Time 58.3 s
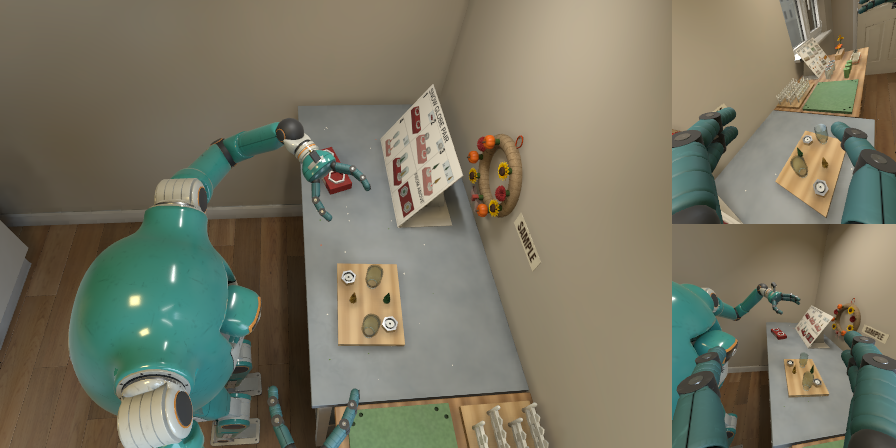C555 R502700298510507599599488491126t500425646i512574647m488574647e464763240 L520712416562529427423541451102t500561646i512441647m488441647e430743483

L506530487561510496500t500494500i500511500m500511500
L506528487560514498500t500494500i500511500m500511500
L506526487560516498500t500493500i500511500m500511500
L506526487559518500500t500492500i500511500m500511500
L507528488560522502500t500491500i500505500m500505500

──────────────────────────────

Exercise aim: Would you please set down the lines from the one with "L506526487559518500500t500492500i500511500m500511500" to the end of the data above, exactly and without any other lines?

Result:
L506526487559518500500t500492500i500511500m500511500
L507528488560522502500t500491500i500505500m500505500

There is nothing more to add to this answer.